Market leaders are striving to pull the gap between their followers and their followers. After successively completing the production layout of capital increase and production expansion, the three giant tire giants have shifted the focus of their competition to after-sales services and brand marketing. The Michelin “Follow Your Own” war broke out in Goodyear’s “Baby Sister Care Plan”. Michelle tire brand manager Ye Feifei is also outspoken. “The tire replacement market has two main parts. The first part is the loyalty purchase of the original manufacturer. The higher the visibility of the tire brand, the greater the percentage of loyalty purchases. The second is the pulling effect of the brand." Of course, the emphasis on after-sales does not mean that it will give up its product strategy. According to Ye Fei, since small-displacement vehicles will continue to be positive in the country, Michelin will also be equipped with tires for economical family car.

The power faction has never slowed down. Although they did not respond promptly to the tire giant's brand competition strategy, a series of joint venture restructurings have long been in full swing. In March 2005, Dongfeng Tire was formally hosted by Qingdao Shuangxing, which started with shoemaking. In the same year, Singapore Jiatong Tire also acquired *ST birchwood and changed it to Jiatong. In January this year, Sinochem Group, a subsidiary of Sinochem Corporation, And equipment companies also successfully acquired the Yellow Sea shares.

In these three sectors, the largest variable is the domestic biased tire production enterprises. According to the new consumption tax policy, the tax rate for biased tires will be reduced from the previous 10% to 3%. Although the 7% rate of decline has brought billions of profit opportunities for many skewed-children enterprises, the chairman of the China Rubber Industry Association, Geng Hongzhen, still issued a warning: if a skewed tire manufacturer fails to make good use of national policies, it will increase its accumulation. Technological transformation will face the danger of being eliminated.

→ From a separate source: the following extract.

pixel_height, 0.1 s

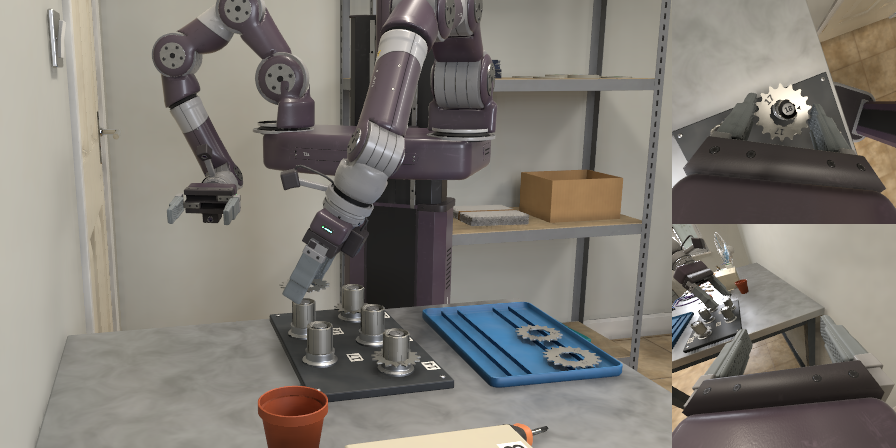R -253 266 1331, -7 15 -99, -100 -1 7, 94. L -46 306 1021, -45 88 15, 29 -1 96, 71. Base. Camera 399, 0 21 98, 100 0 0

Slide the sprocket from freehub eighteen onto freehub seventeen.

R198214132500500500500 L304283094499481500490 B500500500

Technical services determine success or failure

Huge car ownership and a continuously growing auto market make the domestic tire market destined to continue prospering. According to Yefei’s prediction, the tire industry in China will continue to grow at a rate of 15% this year. As for the prediction of tire overcapacity, some people in the industry believe that it is simply a result of the “structural” surplus caused by too many biased tires and poor product technology.

The tire industry is a combination of labor-intensive and technology-intensive industries. Although China's tire industry still has a certain cost advantage, labor costs in foreign countries generally exceed 15%, while labor costs in China do not exceed 5%. With foreign investment in China to set up factories, this comparative advantage is gradually losing. Therefore, grasping the R&D and upgrading of radial tire technology has become a top priority for domestic tire companies.

According to professionals, compared with the original market, the replacement of the tire market is twice that, accounting for nearly 70% of the entire tire market, the role of after-sales service in the tire industry can not be underestimated. In response, Hou Yucheng, vice president of Triangle Tire Co., Ltd. suggested that Chinese companies should use their "home-grown" advantages to gain the initiative in competition. While paying attention to differentiated production and reducing costs by expanding scale, we must strengthen the construction of after-sales services. He also predicted that the future tire market will be an increasingly competitive market. In the long run, the entry of foreign-funded enterprises will also increase the overall level of the tire industry in China, and at the same time it will further integrate the industry. A large number of mergers and acquisitions will also take place in three to five years.